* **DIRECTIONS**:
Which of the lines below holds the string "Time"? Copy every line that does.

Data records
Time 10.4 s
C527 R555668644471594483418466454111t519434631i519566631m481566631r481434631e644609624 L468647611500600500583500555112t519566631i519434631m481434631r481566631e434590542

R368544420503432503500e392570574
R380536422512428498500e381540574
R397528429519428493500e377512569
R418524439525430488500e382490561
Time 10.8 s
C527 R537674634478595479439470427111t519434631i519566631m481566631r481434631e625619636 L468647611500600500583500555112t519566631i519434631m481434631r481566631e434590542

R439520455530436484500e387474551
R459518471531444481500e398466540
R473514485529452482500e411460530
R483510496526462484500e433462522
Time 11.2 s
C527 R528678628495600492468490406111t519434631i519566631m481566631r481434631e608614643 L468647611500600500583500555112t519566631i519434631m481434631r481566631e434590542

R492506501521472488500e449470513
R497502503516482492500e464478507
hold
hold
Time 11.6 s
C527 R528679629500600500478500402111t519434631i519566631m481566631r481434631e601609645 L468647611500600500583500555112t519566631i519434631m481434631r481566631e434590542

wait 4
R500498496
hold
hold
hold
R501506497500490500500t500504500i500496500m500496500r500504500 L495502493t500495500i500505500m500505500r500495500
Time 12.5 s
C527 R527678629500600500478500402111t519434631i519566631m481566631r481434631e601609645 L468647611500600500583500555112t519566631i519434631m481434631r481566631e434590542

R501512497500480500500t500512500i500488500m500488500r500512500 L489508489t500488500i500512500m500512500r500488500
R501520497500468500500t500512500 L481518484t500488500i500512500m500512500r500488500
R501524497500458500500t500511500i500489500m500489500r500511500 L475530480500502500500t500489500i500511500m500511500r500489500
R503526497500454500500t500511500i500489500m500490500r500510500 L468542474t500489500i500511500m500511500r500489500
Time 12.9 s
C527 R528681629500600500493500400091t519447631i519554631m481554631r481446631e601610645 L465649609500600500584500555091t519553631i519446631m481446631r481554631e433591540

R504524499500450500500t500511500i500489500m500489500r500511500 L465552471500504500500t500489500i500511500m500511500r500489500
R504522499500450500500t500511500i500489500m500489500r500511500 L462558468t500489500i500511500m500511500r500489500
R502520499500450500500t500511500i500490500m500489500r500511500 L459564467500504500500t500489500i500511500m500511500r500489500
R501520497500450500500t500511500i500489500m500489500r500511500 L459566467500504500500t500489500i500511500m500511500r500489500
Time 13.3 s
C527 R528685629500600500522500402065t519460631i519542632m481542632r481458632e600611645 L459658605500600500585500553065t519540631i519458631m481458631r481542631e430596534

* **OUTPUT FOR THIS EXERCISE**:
Time 10.4 s
Time 10.8 s
Time 11.2 s
Time 11.6 s
Time 12.5 s
Time 12.9 s
Time 13.3 s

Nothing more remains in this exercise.